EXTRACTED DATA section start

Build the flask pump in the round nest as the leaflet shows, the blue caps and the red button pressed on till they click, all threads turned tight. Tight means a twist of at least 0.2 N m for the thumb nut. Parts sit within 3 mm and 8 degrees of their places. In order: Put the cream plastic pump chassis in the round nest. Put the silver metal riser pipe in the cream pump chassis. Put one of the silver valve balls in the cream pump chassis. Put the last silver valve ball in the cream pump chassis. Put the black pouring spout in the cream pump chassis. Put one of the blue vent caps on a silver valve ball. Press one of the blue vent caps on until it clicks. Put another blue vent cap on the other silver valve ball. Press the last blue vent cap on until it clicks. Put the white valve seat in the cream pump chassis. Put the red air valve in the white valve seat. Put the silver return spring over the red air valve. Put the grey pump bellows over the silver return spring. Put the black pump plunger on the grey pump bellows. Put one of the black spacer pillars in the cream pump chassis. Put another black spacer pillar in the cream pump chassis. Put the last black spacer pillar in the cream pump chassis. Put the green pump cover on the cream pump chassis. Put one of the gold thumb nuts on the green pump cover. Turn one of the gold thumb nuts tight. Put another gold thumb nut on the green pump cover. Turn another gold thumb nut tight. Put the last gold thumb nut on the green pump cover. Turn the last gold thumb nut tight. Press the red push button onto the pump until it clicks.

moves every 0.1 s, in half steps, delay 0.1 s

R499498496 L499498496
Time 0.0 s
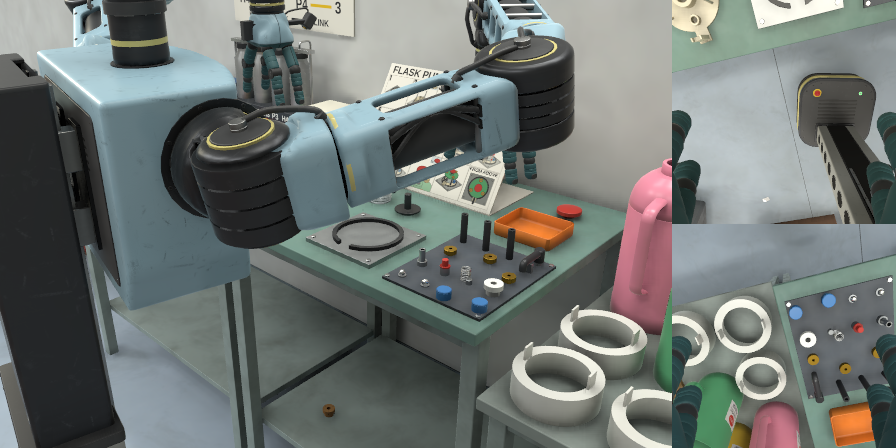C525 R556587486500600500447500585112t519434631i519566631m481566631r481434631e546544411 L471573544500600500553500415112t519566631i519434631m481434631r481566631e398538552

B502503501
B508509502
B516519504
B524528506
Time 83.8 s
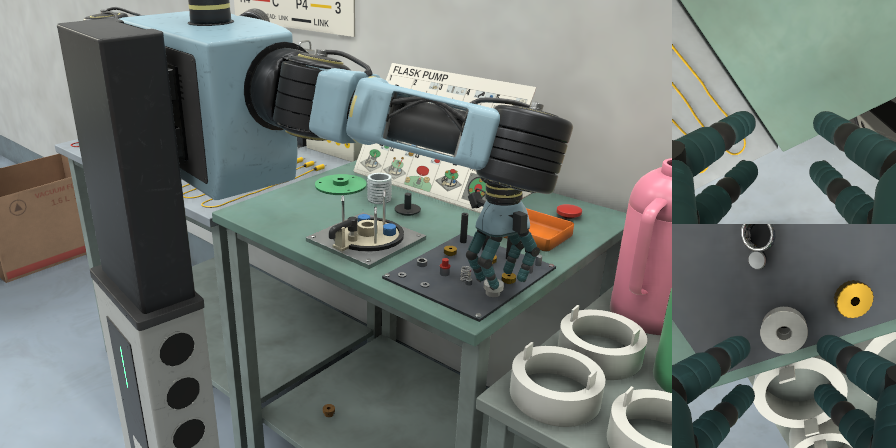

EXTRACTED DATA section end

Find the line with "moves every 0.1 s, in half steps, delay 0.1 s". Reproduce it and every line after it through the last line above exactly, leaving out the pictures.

moves every 0.1 s, in half steps, delay 0.1 s

R499498496 L499498496
Time 0.0 s
C525 R556587486500600500447500585112t519434631i519566631m481566631r481434631e546544411 L471573544500600500553500415112t519566631i519434631m481434631r481566631e398538552

B502503501
B508509502
B516519504
B524528506
Time 83.8 s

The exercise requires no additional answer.